We shall miss the many intimate letters to his wife and to his parents, but we shall find others to his brothers and to his friends, perhaps a shade less unreserved, but still giving a clear account of his wanderings, and, from a mass of little notebooks and sketch-books, we can follow him on his pilgrimage and glean some keen observations on the peoples and places visited by him. It must be remembered that this was still the era of the stage-coach and the diligence, and that it took many days to accomplish a journey which is now made in almost the same number of hours.
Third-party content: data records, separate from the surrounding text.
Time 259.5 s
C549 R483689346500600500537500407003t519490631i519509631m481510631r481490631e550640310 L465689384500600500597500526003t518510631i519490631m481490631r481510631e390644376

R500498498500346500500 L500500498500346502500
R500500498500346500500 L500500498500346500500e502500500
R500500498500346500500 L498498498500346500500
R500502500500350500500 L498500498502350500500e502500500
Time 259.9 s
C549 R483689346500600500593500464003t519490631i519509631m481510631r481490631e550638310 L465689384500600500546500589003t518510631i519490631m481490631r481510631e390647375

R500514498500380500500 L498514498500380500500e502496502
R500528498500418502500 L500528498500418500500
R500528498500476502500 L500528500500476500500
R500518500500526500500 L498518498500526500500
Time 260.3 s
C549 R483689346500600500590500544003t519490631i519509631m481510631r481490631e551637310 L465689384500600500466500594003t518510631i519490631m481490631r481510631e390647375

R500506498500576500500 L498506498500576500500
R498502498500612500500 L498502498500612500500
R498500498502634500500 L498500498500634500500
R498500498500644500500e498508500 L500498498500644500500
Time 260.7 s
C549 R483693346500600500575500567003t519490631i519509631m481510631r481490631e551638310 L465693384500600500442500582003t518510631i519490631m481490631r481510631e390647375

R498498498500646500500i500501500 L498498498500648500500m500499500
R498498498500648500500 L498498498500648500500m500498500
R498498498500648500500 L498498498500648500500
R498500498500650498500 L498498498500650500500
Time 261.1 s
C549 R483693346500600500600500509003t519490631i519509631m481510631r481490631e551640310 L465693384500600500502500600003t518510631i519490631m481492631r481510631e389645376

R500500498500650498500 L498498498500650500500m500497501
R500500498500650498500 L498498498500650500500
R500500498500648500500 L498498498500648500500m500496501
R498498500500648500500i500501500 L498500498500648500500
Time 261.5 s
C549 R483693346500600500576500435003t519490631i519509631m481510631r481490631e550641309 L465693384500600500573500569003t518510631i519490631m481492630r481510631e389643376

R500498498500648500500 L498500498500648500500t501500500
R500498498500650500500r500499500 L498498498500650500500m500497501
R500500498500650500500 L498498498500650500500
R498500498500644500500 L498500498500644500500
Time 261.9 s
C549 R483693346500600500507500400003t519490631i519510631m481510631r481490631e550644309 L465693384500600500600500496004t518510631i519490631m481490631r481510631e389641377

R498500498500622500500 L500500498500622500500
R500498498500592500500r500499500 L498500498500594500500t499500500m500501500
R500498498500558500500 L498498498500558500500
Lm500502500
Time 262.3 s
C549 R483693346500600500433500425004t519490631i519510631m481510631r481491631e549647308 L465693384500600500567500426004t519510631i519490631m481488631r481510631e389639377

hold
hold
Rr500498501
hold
On Christmas Day, 1829, he begins a letter from Dover to a favorite cousin, Mrs. Margaret Roby, of Utica, New York:—
“When I left Liverpool I took my seat upon the outside of the coach, in order to see as much as possible of the country through which I was to pass. Unfortunately the fog and smoke were so dense that I could see objects but a few yards from the road. Occasionally, indeed, the fog would become less dense, and we could see the fine lawns of the seats of the nobility and gentry, which were scattered on our route, and which still retained their verdure. Now and then the spire and towers of some ancient village church rose out of the leafless trees, beautifully simple in their forms, and sometimes clothed to the very tops with the evergreen ivy. It was severely cold; my eyebrows, hair, cap, and the fur of my cloak were soon coated with frost, but I determined to keep my seat though I suffered some from the cold.
“Their fine natural health, or the frosty weather, gave to the complexions of the peasantry, particularly the females and children, a beautiful rosy bloom. Through all the villages there was the appearance of great comfort and neatness,—a neatness, however, very different from ours. Their nicely thatched cottages bore all the marks of great antiquity, covered with brilliant green moss like velvet, and round the doors and windows were trained some of the many kinds of evergreen vines which abound here. Most of them also had a trim courtyard before their doors, planted with laurel and holly and box, and sometimes a yew cut into some fantastic shape. The whole appearance of the villages was neat and venerable; like some aged matron who, with all her wrinkles, her stooping form, and grey locks, preserves the dignity of cleanliness in her ancient but becoming costume.